The most common, any-grade adverse events (AEs) during the escalated dosing phase were febrile neutropenia (CC-486, 24%; placebo 3%), anaemia (22%; 20%), thrombocytopenia (22%; 23%) and neutropenia (20%; 10%). Grade 3/4 AEs were fairly similar across both treatment arms at 31% and 35%, respectively. In total, 4 (8%) of CC-486 treated patients discontinued treatment due to an AEs as compared to 1 in the placebo arm (3%).
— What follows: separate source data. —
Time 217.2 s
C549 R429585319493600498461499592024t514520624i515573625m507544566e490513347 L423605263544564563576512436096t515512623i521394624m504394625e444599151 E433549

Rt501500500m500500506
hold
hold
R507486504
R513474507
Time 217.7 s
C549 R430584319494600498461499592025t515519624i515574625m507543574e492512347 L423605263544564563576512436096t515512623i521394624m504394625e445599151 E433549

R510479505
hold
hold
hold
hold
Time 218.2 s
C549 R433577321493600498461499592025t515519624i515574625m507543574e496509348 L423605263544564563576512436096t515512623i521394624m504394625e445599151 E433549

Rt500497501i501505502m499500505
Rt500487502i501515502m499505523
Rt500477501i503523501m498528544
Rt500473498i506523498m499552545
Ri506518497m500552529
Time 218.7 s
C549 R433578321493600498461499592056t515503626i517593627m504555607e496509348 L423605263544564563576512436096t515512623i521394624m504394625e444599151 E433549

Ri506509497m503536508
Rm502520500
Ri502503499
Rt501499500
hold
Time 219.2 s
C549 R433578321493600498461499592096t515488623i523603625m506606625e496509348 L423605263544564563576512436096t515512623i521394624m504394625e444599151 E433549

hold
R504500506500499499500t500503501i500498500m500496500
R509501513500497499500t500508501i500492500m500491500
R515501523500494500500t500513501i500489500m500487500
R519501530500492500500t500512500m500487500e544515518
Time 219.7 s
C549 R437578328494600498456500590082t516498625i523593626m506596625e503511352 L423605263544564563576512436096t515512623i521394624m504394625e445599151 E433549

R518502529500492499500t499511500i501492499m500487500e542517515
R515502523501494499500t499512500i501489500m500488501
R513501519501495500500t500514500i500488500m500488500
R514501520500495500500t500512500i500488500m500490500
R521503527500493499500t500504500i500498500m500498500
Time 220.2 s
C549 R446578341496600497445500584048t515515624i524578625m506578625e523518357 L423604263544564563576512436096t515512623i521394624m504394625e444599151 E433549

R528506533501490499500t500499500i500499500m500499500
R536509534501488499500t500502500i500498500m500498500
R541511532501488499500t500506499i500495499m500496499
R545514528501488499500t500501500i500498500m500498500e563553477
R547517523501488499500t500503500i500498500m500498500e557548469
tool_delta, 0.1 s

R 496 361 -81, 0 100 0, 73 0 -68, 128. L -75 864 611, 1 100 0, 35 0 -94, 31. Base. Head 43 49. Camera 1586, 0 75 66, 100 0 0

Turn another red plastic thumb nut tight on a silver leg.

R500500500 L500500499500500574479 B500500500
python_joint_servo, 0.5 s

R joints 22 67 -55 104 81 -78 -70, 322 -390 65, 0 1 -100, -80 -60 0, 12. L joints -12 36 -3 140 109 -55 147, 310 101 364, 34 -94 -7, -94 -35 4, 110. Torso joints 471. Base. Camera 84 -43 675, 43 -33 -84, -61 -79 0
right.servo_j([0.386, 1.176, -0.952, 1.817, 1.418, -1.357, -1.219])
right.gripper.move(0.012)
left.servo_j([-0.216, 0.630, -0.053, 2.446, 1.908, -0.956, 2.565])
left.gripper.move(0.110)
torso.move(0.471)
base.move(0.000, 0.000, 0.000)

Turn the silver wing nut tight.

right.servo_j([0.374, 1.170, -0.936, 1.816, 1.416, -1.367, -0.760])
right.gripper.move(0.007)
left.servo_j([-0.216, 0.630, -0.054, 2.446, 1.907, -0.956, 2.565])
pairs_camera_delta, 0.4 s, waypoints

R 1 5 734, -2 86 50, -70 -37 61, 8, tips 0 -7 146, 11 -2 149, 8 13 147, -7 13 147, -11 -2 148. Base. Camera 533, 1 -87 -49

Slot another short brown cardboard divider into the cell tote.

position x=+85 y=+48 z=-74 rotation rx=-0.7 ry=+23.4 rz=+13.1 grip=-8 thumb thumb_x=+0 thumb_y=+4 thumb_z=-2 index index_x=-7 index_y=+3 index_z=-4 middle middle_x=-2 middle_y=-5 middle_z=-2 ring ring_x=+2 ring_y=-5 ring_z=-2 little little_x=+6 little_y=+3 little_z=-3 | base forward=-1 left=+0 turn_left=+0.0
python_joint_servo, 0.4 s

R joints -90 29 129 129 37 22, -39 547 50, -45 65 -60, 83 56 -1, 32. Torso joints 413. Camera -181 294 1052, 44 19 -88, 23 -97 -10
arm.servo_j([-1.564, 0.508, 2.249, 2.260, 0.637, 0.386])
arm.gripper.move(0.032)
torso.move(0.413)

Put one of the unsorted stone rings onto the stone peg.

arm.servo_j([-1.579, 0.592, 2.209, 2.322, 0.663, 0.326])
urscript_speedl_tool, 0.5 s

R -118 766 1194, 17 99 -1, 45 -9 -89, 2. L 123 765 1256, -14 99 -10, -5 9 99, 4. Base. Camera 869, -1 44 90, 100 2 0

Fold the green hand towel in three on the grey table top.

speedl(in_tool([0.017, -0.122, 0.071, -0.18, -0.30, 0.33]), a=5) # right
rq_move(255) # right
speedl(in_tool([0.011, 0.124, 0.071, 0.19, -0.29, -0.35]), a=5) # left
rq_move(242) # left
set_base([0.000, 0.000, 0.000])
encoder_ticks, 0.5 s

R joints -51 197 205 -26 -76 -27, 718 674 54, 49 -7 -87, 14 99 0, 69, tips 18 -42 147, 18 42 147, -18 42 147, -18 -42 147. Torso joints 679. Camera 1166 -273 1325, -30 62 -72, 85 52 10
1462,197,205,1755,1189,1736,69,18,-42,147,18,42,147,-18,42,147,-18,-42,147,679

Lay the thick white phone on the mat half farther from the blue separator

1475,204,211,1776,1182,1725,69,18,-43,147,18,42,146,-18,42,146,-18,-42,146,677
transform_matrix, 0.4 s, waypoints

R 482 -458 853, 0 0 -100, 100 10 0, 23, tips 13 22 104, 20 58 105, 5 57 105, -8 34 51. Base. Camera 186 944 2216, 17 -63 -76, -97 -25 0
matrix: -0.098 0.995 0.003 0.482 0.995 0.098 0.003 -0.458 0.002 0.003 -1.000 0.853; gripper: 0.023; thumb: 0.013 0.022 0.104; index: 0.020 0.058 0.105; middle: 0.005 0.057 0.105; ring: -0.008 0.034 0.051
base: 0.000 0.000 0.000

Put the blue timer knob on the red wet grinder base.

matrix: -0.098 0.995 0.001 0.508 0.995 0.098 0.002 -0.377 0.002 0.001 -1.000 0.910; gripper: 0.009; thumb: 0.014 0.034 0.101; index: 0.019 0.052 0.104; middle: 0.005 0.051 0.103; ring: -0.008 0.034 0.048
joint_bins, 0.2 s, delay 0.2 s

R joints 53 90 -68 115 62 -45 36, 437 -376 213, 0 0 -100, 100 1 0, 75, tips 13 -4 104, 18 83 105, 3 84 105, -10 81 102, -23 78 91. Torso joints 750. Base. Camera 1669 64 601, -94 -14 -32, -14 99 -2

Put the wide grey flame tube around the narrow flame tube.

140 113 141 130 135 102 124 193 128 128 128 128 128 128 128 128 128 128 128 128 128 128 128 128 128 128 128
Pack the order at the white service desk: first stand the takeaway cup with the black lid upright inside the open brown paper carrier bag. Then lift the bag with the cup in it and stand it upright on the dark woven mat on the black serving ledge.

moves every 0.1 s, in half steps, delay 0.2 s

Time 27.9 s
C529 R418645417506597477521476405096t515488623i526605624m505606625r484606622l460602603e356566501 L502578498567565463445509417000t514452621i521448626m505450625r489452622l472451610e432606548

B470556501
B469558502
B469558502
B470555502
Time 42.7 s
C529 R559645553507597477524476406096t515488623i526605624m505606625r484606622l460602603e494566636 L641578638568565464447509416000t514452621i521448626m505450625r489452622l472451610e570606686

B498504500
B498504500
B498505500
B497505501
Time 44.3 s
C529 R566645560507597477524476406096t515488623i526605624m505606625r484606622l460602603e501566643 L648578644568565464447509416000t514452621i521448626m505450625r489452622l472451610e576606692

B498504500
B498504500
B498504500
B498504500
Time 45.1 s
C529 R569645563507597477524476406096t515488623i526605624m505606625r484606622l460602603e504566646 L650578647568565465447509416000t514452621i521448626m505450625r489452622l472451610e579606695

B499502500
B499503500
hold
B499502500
Assessed via FACIT-Fatigue and EQ-5D-3L instruments, CC-486 dose-escalation did not affect patient-reported fatigue or overall quality of life, compared to placebo.
Conclusions
In the phase III QUAZAR AML-001 trial, approximately a quarter of patients who experienced AML relapse with 5-15% blasts, who were subsequently escalated to a 21-day oral azacitadine dosing schedule, regained CR/CRi. Overall, dose-escalation was well-tolerated, without any new safety concerns. Of note, haematologic AEs first reported during dose escalation may be contributed to by disease relapse. As a result of the efficacy and safety data generated from this study, an escalated, 21-day oral CC-486 dosing schedule should be considered for AML patients who experience relapse with ≤ 15% blasts.
Reference
Döhner H, Wei AH, Montesinos P, et al., Escalated dosing schedules of CC-486 are effective and well tolerated for patients experiencing first acute myeloid leukemia (AML) relapse: results from the phase III QUAZAR AML-001 maintenance trial. Presented at ASH 2020; Abstract 111.